Previous IT-related government problems have included a breakdown of the child support agency, which left thousands of families without money; chaos within the passport agency; a tax credit system which was left vulnerable to fraud; late payments from the rural payments agency; and difficulties in tracking foreign national prisoners.

A report last week by the National Audit Office estimated that in 2012 at least £480bn of the government's operating revenues and at least £210bn of non-staff expenditure such as pensions and entitlements were reliant to some extent on older IT systems.

The PAC report highlighted a new NHS computer system called Lorenzo which was supposed to store data for 220 trusts in the north, eastern England and the Midlands at a cost of £3.1bn. But the final contract for that project alone is likely to cost the Department of Health £2.2bn and cover only 22 trusts, MPs said.

Successive ministers and civil servants have been blamed by committee members for the NHS project, which has been described as the biggest IT failure ever seen. Bacon, who has co-written a book on failing government projects, said that the NHS's particular problems stem from the original contracts signed before 2002.

"The department [of health]'s latest estimate of £9.8bn leaves out the future costs of Lorenzo or the potential large future costs arising from the department's termination of Fujitsu's contract for care records systems in the South of England. It is a pitiful waste," he said.

The project was launched in 2002 but was beset by changing specifications, technical challenges and disputes with suppliers which left it years behind schedule and over budget. In September 2011 ministers announced they would dismantle the National Programme but in an effort to salvage something from the failure said they would keep the component parts in place with separate management and accountability structures.

The committee's report, issued today, has examined the new structures and found a number of significant failures.

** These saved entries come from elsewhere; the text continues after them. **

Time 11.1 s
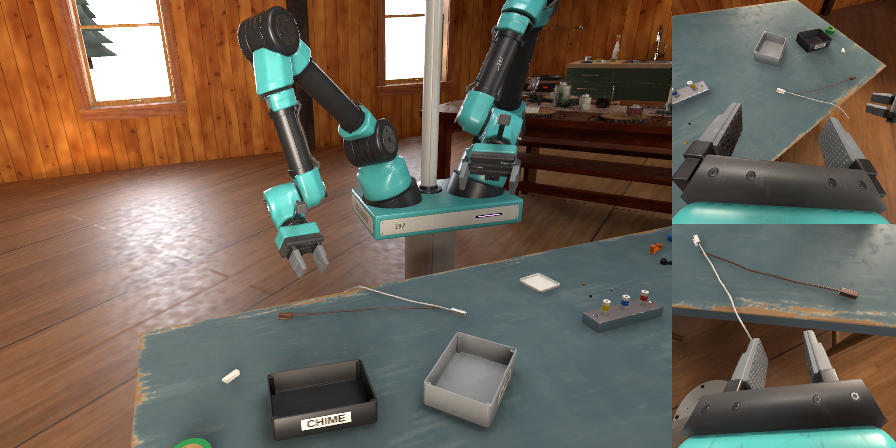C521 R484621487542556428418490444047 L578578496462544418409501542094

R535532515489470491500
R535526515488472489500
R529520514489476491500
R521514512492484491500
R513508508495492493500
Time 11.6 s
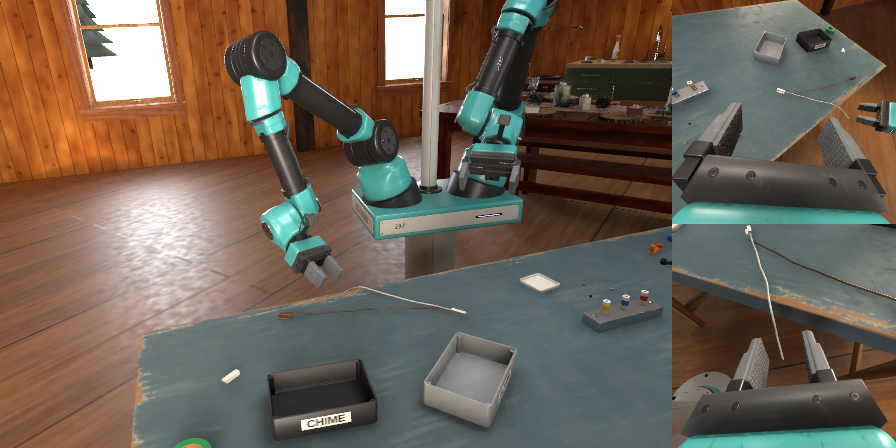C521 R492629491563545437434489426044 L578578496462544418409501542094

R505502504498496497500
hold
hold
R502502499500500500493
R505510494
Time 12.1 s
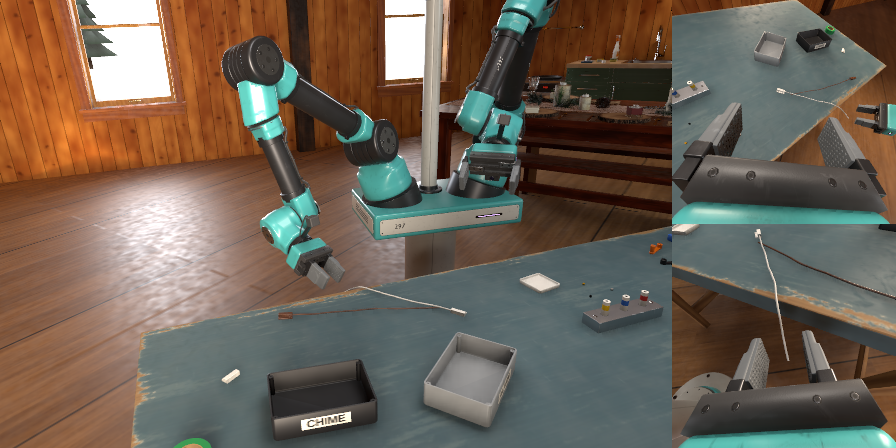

They focused on the government's decision to renegotiate its original £3.1bn contract with the IT systems group Computer Science Corporation for care records systems across 220 trusts in the North, Midlands and East, following delays and problems.

The government's negotiating position was weakened, the report claimed, by the Department of Health's failure to meet contractual obligations. CSC's contracts could not be cancelled because a legal challenge by the company may well have succeeded, the report claimed.

However, 10 years on CSC has still not delivered the software and "not a single trust has a fully functioning Lorenzo care records system". This failure, the report said, was "extraordinary", while CSC was accused of a "failure to deliver" and "poor performance".

MPs also expressed surprise that the government's estimates of future costs have not taken into account the termination of contracts with another major IT supplier, Fujitsu.

That contract was dissolved in 2008, but the government and the Japanese firm are still in dispute over compensation. The government's legal costs have been £31.5m over the last four years, the report disclosed.

A CSC spokesman claimed three hospitals were already using the Lorenzo system. "Services provided by CSC under the programme reach 500,000 registered NHS users and support 25 million patient records. Three hospital trusts are already successfully running their day-to-day operations using the Lorenzo electronic patient record system. A further six trusts so far have chosen to take the system under the interim agreement signed with the NHS in August 2012."

The government was keen to distance itself from the problem.

The health minister, Dan Poulter, said: "We can't let their [Labour's] failure hold patients back from seeing the benefits of the technology revolution that is transforming daily lives all around us. That's why we've set up a £1bn technology fund to help the NHS go paperless by 2018. This is the opposite to Labour's approach where a one-size fits all solution was clunkily imposed from Whitehall."